Former NFL player Joel Rufus French was sentenced to 16 years in prison after a federal jury found he ran a long-running scheme that sold patient data and bogus doctors’ orders to bill Medicare and CHAMPVA for nearly $200 million in unnecessary orthotic braces.
A federal judge handed Joel Rufus French, 47, of Armory, Mississippi, a 16-year prison term and ordered him to pay $110,753,619 in restitution and forfeit about $17 million seized from bank accounts and other assets. The case centers on a sprawling fraud that involved eight durable medical equipment companies tied to French and a network of marketers and telemarketers who pushed unneeded braces onto vulnerable patients.
The scheme relied on selling beneficiaries’ personal and insurance information and on producing sham doctors’ orders for orthotic braces that patients did not want or need. Prosecutors say overseas telemarketing centers pressured elderly Americans, altered recordings to manufacture consent, and arranged kickbacks that turned medical records into commodity transactions aimed at federal health programs.
“Fueled by lies, bribes, and overseas telemarketers, this corrupt scheme preyed on senior citizens and disabled veterans to flood the country with unnecessary medical devices — and then billed the taxpayer for it,” said Assistant Attorney General Colin M. McDonald of the Justice Department’s National Fraud Enforcement Division. That blunt description framed the government’s case and underscored why prosecutors pushed for a heavy sentence.
Evidence introduced at trial showed call centers coaxed or coerced patients into agreeing to braces and in some cases manipulated call files to make it seem like consent was given. The operation moved patient details and fake orders through a chain of sham telemedicine companies and marketers until claims reached Medicare and CHAMPVA, the veterans’ family health program that covers spouses and children of veterans with service-connected disabilities or deaths.
“The defendant orchestrated a brazen, yearslong scheme that preyed on elderly patients and the families of disabled and deceased veterans to steal millions from Medicare and CHAMPVA,” said Acting Deputy Inspector General for Investigations Scott J. Lampert of the U.S. Department of Health and Human Services Office of Inspector General (HHS‑OIG). HHS‑OIG investigators helped trace how orders, payments, and shell ownership kept French’s involvement hidden.
Prosecutors say French paid sham telemedicine providers for signed orders from doctors and nurse practitioners who never examined the patients, then sold those orders to marketers and supply companies that billed Medicare. He routed claims through eight DME suppliers he controlled via straw owners and false paperwork, and laundered cash in multiple transactions, including roughly $225,000 from a Mississippi bank and more than $10,000 driven in a bag to Orlando to pay accomplices who sold beneficiary data.
“Schemes such as these compromise the integrity of the Department of Veterans Affairs’ (VA) programs and services and divert funds from our nation’s deserving veterans and their families,” said Acting Special Agent in Charge Greg Wentz of the VA Office of Inspector General (VA OIG) Southeast Field Office. That statement reflects the broader damage investigators say fraud like this inflicts on both taxpayers and the people the programs were designed to protect.

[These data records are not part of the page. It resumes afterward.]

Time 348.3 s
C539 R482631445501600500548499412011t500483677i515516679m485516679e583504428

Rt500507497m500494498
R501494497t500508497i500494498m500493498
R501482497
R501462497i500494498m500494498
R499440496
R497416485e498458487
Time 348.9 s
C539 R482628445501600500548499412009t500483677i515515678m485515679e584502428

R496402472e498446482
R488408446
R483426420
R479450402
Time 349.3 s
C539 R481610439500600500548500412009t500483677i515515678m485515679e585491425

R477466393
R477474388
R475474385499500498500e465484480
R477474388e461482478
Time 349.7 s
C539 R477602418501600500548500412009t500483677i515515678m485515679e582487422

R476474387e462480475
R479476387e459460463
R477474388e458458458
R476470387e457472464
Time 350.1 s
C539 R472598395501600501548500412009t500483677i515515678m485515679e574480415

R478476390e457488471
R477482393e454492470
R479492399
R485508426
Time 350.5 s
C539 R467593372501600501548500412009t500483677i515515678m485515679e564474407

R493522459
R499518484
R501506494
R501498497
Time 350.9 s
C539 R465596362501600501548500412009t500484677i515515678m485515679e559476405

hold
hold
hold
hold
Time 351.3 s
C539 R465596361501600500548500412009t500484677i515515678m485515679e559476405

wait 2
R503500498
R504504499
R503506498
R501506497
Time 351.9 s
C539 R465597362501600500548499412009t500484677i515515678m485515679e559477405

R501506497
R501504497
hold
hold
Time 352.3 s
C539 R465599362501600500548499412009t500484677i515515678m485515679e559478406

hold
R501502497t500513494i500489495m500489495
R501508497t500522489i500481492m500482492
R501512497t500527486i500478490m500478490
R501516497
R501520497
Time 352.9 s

A six-day jury trial that ended in February returned guilty verdicts on counts including conspiracy to commit health care fraud and wire fraud, conspiracy to commit money laundering, and conspiracy to offer, pay, solicit, and receive kickbacks. HHS‑OIG, the FBI, and VA OIG led the investigation, and the case was prosecuted by Acting Assistant Chief Catherine Wagner and Trial Attorney William Hochul III of the Criminal Division’s Fraud Section.
On April 7, the Department of Justice announced the creation of the Fraud Division to sharpen the government’s effort against schemes like this, part of a broader push tied to President Trump’s Task Force to Eliminate Fraud, chaired by Vice President J.D. Vance. The DOJ’s Health Care Fraud Strike Force effort has charged more than 6,200 defendants who collectively billed federal health care programs and private insurers more than $45 billion since 2007, and federal agencies continue to coordinate to identify and stop sophisticated fraud networks.